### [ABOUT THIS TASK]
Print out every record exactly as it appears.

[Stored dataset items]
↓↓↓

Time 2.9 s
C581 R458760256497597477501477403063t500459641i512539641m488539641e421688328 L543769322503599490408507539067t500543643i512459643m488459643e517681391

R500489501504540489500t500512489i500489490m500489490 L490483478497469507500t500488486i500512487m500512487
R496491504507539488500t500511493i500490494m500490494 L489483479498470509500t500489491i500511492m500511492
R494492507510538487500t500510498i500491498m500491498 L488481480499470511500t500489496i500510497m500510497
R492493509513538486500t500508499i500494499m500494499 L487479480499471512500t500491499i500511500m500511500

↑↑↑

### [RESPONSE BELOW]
Time 2.9 s
C581 R458760256497597477501477403063t500459641i512539641m488539641e421688328 L543769322503599490408507539067t500543643i512459643m488459643e517681391

R500489501504540489500t500512489i500489490m500489490 L490483478497469507500t500488486i500512487m500512487
R496491504507539488500t500511493i500490494m500490494 L489483479498470509500t500489491i500511492m500511492
R494492507510538487500t500510498i500491498m500491498 L488481480499470511500t500489496i500510497m500510497
R492493509513538486500t500508499i500494499m500494499 L487479480499471512500t500491499i500511500m500511500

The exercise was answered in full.